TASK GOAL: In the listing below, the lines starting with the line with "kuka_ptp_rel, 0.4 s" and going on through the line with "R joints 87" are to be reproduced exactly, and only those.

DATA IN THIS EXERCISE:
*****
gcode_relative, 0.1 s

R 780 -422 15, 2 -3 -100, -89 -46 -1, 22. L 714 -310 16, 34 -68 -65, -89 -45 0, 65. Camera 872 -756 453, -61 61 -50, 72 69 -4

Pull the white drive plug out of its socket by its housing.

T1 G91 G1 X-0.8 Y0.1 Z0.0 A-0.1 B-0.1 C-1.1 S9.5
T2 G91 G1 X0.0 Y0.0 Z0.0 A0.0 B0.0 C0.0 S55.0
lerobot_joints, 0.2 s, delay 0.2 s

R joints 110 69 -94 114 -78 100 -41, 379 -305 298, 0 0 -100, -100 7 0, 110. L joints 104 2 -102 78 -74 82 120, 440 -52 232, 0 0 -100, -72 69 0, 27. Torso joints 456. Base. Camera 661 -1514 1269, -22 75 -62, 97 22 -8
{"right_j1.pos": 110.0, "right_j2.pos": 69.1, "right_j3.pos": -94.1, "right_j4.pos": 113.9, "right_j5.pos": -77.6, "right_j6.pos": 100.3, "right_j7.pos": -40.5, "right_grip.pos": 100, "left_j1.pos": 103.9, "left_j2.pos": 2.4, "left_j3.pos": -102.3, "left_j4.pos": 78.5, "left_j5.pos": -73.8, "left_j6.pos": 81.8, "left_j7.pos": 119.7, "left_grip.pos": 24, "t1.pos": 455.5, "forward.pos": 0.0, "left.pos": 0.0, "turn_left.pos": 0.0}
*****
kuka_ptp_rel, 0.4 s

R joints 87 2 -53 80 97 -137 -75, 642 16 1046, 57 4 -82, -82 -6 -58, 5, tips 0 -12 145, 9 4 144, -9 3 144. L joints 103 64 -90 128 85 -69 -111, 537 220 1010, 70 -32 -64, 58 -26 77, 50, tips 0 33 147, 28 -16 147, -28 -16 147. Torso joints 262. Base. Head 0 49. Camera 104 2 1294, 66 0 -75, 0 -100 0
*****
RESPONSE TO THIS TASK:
kuka_ptp_rel, 0.4 s

R joints 87 2 -53 80 97 -137 -75, 642 16 1046, 57 4 -82, -82 -6 -58, 5, tips 0 -12 145, 9 4 144, -9 3 144. L joints 103 64 -90 128 85 -69 -111, 537 220 1010, 70 -32 -64, 58 -26 77, 50, tips 0 33 147, 28 -16 147, -28 -16 147. Torso joints 262. Base. Head 0 49. Camera 104 2 1294, 66 0 -75, 0 -100 0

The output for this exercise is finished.